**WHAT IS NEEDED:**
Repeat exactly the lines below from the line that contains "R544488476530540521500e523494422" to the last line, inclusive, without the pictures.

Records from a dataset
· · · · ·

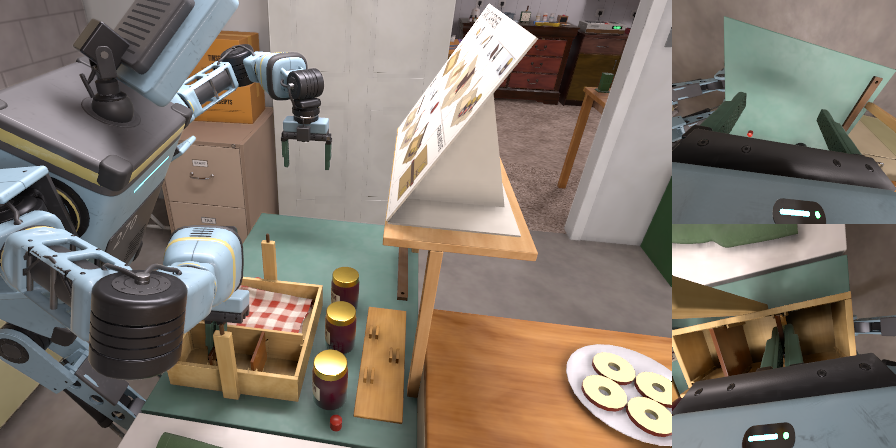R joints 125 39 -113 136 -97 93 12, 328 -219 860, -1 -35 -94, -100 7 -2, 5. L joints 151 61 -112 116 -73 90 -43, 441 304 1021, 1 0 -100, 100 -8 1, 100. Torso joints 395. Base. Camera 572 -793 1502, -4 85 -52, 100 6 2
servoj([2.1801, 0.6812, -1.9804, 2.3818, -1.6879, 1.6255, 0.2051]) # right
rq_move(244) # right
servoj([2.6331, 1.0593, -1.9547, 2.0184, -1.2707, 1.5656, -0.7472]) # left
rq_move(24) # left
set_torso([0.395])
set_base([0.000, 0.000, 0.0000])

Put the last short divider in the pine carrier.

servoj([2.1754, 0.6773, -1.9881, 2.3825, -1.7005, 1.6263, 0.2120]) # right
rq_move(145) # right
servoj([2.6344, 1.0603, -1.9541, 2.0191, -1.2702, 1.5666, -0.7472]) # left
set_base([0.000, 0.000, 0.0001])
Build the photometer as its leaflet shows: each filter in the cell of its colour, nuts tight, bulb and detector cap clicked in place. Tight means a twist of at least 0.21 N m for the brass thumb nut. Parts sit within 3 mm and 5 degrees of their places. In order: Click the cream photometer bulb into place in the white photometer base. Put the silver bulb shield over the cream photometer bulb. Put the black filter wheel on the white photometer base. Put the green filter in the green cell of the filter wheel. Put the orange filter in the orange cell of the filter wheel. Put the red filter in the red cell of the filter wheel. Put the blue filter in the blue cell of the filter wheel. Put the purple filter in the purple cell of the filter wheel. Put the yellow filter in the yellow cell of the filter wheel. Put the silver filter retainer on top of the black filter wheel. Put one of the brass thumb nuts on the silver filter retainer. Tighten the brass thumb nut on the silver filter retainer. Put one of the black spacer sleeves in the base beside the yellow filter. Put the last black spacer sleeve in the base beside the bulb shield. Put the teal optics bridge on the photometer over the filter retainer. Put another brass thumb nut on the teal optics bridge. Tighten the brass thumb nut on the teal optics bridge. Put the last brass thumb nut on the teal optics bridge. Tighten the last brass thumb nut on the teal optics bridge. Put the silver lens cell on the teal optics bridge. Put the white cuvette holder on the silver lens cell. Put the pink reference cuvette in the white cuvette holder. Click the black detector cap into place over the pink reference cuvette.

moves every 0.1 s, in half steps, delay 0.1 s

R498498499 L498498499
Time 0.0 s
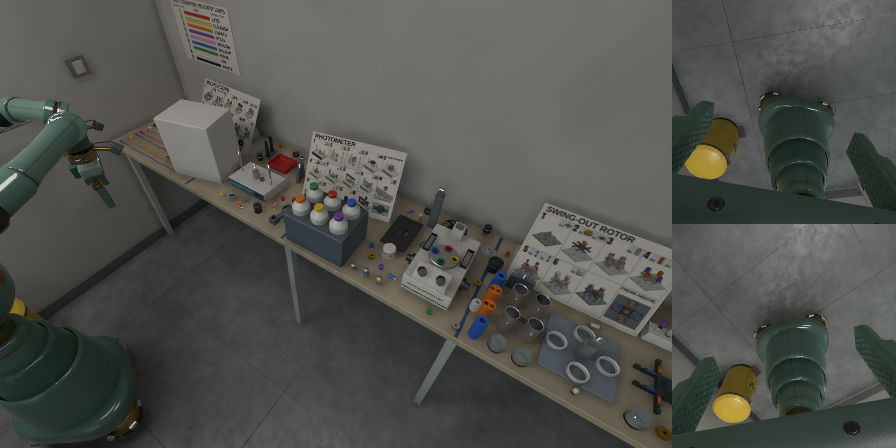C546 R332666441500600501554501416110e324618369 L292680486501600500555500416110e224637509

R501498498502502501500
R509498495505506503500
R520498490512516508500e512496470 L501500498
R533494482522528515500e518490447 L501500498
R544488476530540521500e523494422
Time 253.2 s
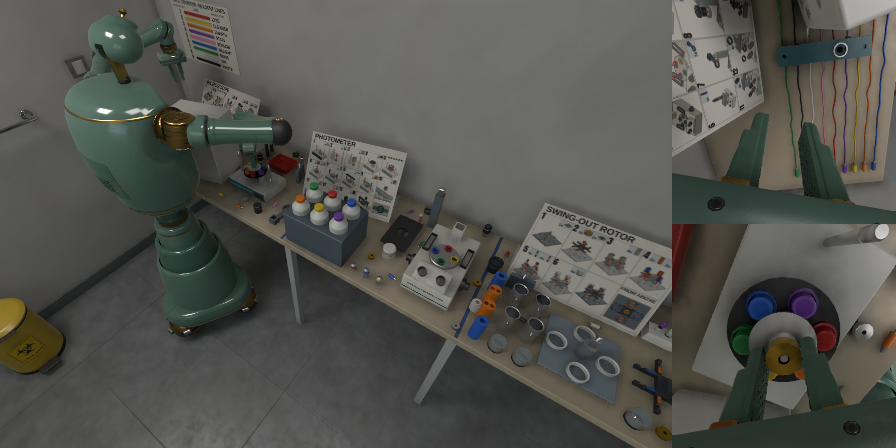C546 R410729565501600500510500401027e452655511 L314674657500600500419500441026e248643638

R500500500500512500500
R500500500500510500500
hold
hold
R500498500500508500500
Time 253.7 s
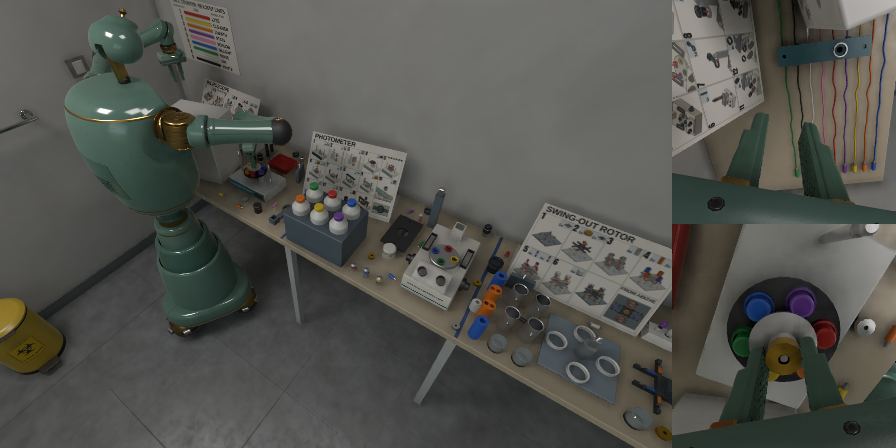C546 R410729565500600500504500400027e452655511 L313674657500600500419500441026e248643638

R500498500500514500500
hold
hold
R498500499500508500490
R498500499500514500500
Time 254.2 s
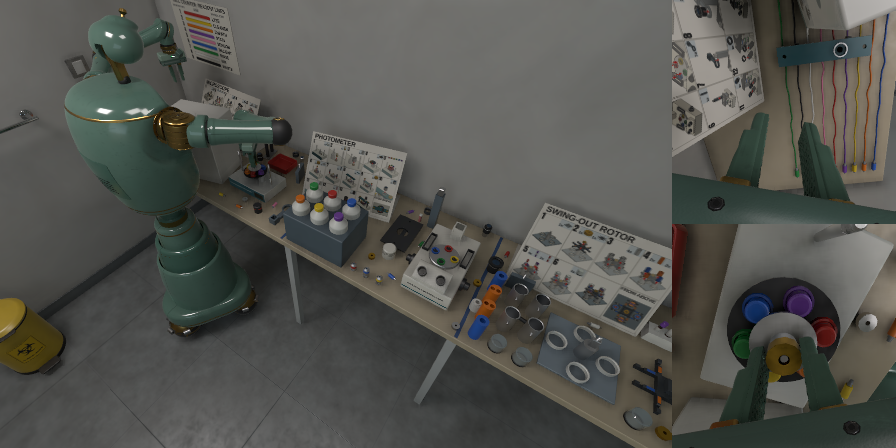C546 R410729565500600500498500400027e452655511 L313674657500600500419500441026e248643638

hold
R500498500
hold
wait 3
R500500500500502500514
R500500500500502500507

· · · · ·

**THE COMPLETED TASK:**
R544488476530540521500e523494422
Time 253.2 s
C546 R410729565501600500510500401027e452655511 L314674657500600500419500441026e248643638

R500500500500512500500
R500500500500510500500
hold
hold
R500498500500508500500
Time 253.7 s
C546 R410729565500600500504500400027e452655511 L313674657500600500419500441026e248643638

R500498500500514500500
hold
hold
R498500499500508500490
R498500499500514500500
Time 254.2 s
C546 R410729565500600500498500400027e452655511 L313674657500600500419500441026e248643638

hold
R500498500
hold
wait 3
R500500500500502500514
R500500500500502500507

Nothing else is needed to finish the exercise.